Starting experiments with a “nut fig”

Standard

The term “backwards design” is often applied to curriculum design. If you want your students to learn a particular thing, you start with identifying what that outcome should look like at the end of the semester. Then you design your class backwards from that outcome, to make sure your students have a way to get there.

I think we should be talking more about backwards design when when it comes to statistics and the design of experimental and observational research.

Journalists call the key passage of each story a “nut graf.” Shouldn’t we have a “nut fig” for each experiment, and know what the axes and statistical tests will be before we run an experiment?I see a lot of papers that dance around the key result, that can’t be tested directly because there isn’t enough statistical power, or the wrong experimental design. Backwards planning can minimize this problem. Knowing what your “nut fig” is — before you get to work — is key.

For me, a new experiment begins with the figure. And when I’m writing it up, I start with the same figures that I imagined up front. (Some of the best grants I’ve seen, by the way, have a set of “nut figs” for each experiment, showing the range of possible results and how they would address the central aims of the proposal.)

Here’s an example. Several years ago I was wondering about how ant colonies decide how many soldiers they want to make. Maybe some species have a higher investment into soldier production than other species? I also wanted to know if any differences among species were explained by the body size of the ants.

I figured it would take two figures to answer these questions. First, I imagined a figure that had a lot of panels — one for each species — looking at the relationship between the number of workers and the number of soldiers, with each variate in the plot representing a whole colony that was collected in the field.

Here’s what that picture looked like, once I wrote the paper:

Screen Shot 2017-11-12 at 9.10.05 PM.png

The second figure, to ask about whether interspecific differences are explained by body size, has an x axis from data pulled from the first figure. I could simply take the slopes of each line as a variable, and compare to the body size of the workers. That’s what I imagined up front, and the figure at the top of the post is what I made

I think this made a really compelling paper, and demonstrated this discovery in a robust manner. (Here’s the post about that paper, by the way).

I think this was compelling and convincing because I identified specifically the result that I think would answer the question best, and then I designed the work to get at these data. (I didn’t do the stats in excel, though I could have come to think of it, and that’s how I built these figs).

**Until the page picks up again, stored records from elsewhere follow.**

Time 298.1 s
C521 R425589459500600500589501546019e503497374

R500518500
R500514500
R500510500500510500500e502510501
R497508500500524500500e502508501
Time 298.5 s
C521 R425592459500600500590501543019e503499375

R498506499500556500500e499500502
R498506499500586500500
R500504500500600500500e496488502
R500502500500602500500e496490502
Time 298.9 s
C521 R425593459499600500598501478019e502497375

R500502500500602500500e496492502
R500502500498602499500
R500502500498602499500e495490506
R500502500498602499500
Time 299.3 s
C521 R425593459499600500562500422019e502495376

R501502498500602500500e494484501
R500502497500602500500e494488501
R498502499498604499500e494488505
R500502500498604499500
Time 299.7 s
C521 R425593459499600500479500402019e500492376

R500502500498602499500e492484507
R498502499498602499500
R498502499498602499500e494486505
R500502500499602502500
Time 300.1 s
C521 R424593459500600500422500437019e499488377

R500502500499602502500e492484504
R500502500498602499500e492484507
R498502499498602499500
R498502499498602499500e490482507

Do you know what your x-axis and y-axis will be on the “nut fig” for your experiment before you collect data?

Of course, we don’t know what we’re going to find, which is why we do experiments! And oftentimes, the things we don’t expect are the ones that end up being the most interesting and useful. Nonetheless, when we are designing experiments to answer specific questions, shouldn’t we know precisely how we plan to test our central question?

I think senior scientists tend do do backwards planning, at least implicitly, all of the time, just as a result of experience and practicality. Not everybody makes a point to discuss backwards experimental design while training students. In the process of mentoring a student who is at the start of a project, a great question might be, “When you’re writing this up, what do you think the key figure will look like?”

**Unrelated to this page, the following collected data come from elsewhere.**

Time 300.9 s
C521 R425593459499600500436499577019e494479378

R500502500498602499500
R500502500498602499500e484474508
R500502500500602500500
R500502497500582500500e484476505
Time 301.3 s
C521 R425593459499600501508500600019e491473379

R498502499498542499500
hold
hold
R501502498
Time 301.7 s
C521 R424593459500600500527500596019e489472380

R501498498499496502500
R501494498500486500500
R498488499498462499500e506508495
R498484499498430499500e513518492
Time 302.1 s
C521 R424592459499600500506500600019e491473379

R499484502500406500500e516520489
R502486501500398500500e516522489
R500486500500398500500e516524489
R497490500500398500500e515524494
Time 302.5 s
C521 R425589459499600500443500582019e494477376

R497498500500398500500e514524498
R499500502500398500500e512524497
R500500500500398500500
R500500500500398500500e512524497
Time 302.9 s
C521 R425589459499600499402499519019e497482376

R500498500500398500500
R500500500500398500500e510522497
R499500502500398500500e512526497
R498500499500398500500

7 thoughts on “Starting experiments with a “nut fig”

  1. Nice.
    1. It is a REALLY compelling fig, or nut.
    2. Statisticians are always begging researchers to come to them first, in the planning stages of experiments, so that the analysis can used in the design.

  2. Really interesting – I know a couple of labs where this approach is de riguer – seems to work for them. I’m an “old dog” but never too old to learn new tricks so will try this in teh grant proposal I am currently struggling to write :-)

  3. Good post. Students are often advised to write papers by starting with the key figures and building around them. But as you point out, the writing actually starts with the study design.

    I did for Fox et al. 2017 (https://dynamicecology.wordpress.com/2017/08/28/__trashed-4/). And I did it again for an ongoing project, though the nut figure didn’t turn out compelling, perhaps because we weren’t able to run the experiment long enough.